Special considerations

Potential adverse events

The most common adverse events from botulinum toxin injection of the glabella are mild, and include temporary pain at the injection sites, edema, bruise, headache, eyebrow ptosis, and upper eyelid ptosis.

In the first multicenter, double-blind, randomized, placebo-controlled trials of the safety of botulinum toxin type A in the treatment of glabellar lines, performed by Carruthers and colleagues in 2002, out of the 264 patients studied (BoNT-A 203, placebo 61), 5.4% (11/203) had mild blepharoptosis in the BoNT-A group, which had resolved by day 120. The group’s second multicenter randomized trial for safety and efficacy, published 1 year later, showed that in 273 patients (BoNT-A 202, placebo 71) the most common adverse event was headache (BoNT-A 11%, placebo 20%). In this study the incidence of blepharoptosis was 1% (2/202) for the botulinum toxin group. The incidence of blepharoptosis decreased with subsequent treatments in a 1-year follow-up study of the two trials where botulinum toxin was administered to glabellar rhytides at day one and then at two subsequent treatments 4 months apart.

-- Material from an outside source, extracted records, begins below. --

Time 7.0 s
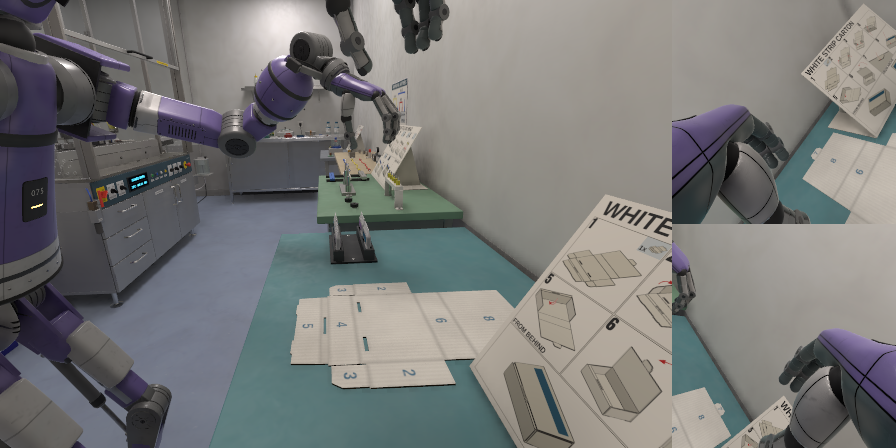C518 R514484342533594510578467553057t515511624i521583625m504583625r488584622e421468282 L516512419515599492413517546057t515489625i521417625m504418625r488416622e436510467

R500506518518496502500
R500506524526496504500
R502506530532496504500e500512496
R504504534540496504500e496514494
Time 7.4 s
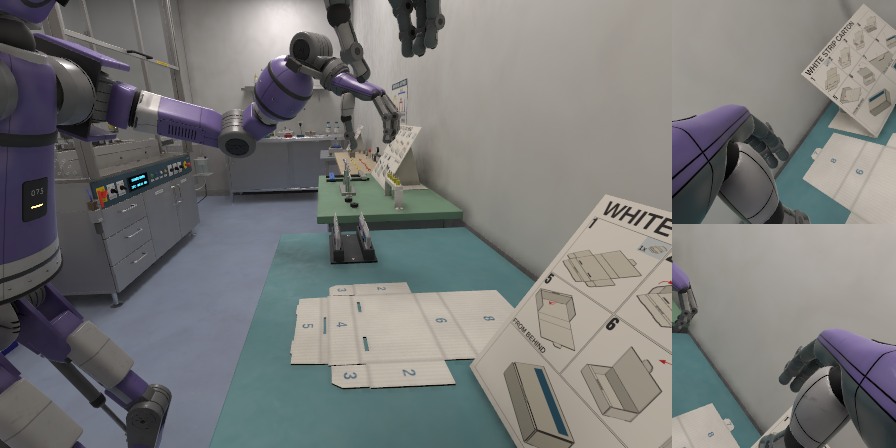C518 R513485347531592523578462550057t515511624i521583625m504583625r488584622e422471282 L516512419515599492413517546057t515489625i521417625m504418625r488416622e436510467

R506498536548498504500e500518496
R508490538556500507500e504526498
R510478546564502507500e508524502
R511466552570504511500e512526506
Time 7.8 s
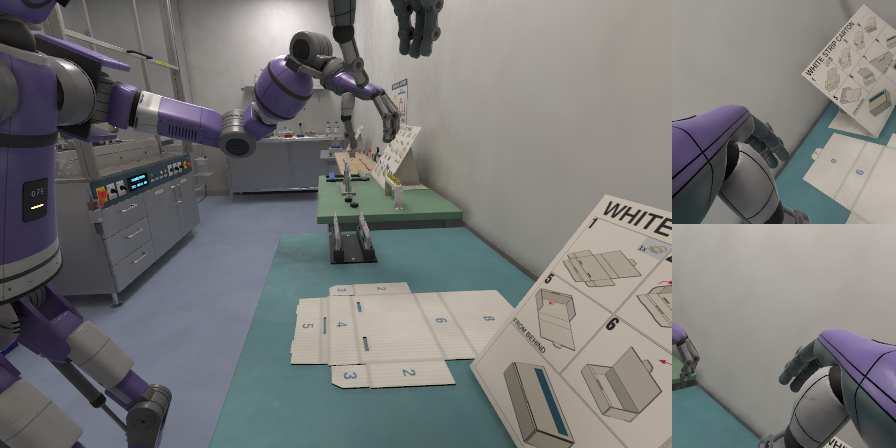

A meta-analysis by Brin et al of the safety and tolerability of onabotulinumtoxinA, from global clinical studies in 1678 participants, demonstrated that the only adverse events with significantly greater incidence in the onabotulinumtoxinA group compared with placebo were eyelid sensory disorder (2.5% versus 0.3%, p = 0.004; verbatim phrases ‘tight’, ‘pressured’, ‘heavy’, ‘drooping feeling’, ‘feeling of droopiness’), and eyelid ptosis (1.8% versus 0%, p = 0.02), both present only in glabellar studies. Eyelid sensory disorder was more common in Asian patients. Both adverse events decreased with subsequent treatment cycles. Interestingly, acne, injection site pruritus, oral herpes, rash, lower respiratory tract infection, dental caries, and eye pain were significantly more common in placebo controls than in the onabotulinumtoxinA-treated patients.

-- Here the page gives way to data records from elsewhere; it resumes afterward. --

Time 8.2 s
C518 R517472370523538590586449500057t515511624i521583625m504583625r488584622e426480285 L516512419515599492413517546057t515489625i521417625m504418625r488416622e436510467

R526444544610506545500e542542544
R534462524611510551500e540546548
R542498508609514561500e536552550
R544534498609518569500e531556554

Botulinum toxin-induced lid ptosis can manifest within 48 hours or as late as a week after injection, and can last for weeks. Vartanian & Dayan found that it typically resolves within 2–6 weeks.

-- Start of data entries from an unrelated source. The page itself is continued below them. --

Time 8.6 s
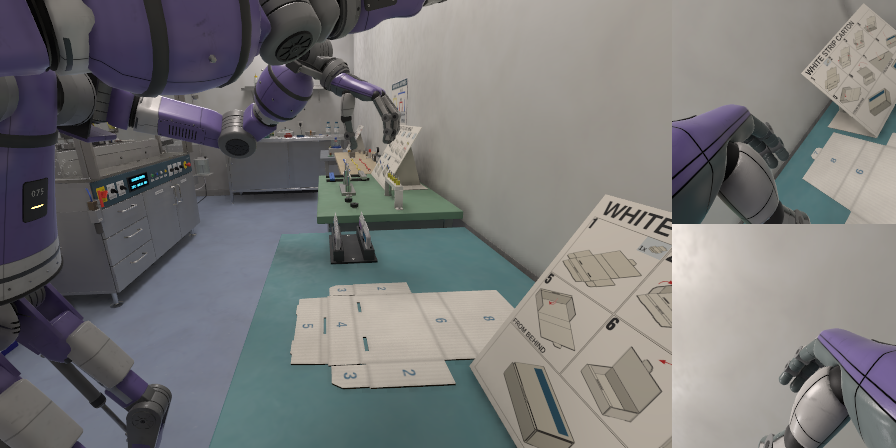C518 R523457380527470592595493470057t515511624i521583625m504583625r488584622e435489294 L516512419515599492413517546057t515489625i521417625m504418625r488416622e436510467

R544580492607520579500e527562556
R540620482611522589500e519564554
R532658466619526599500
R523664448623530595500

Apraclonidine 0.5% (Iopidine^®, Alcon Labs, Fort Worth, Texas), naphazoline (Naphcon-A^®, Alcon Labs) and phenylephrine 2.5% (Mydfrin^® 2.5%, Alcon Labs) are alpha-adrenergic agonist ophthalmic eye drops that may be used to correct eyelid ptosis as a result of botulinum toxin injection. The alpha-adrenergic agonist effect stimulates Müller’s muscle to help elevate the ptotic eyelid. Typical dosage is 2 drops, 2–3 times a day, until the ptosis is resolved. GaAs laser was also reported by Majlesi to improve upper eyelid ptosis as a result of botulinum toxin injection.

Conclusion

Botulinum toxin injection of the glabella is a safe and proven treatment for glabellar rhytides and may also provide eyebrow elevation. Patient satisfaction with botulinum toxin type A treatment is consistently high and a review by Fagien & Carruthers of patient-reported outcomes indicated significant improvement, demonstrating that treatment significantly improves patient self-perceptions and reduced perceived age relative to current age by approximately 5 years.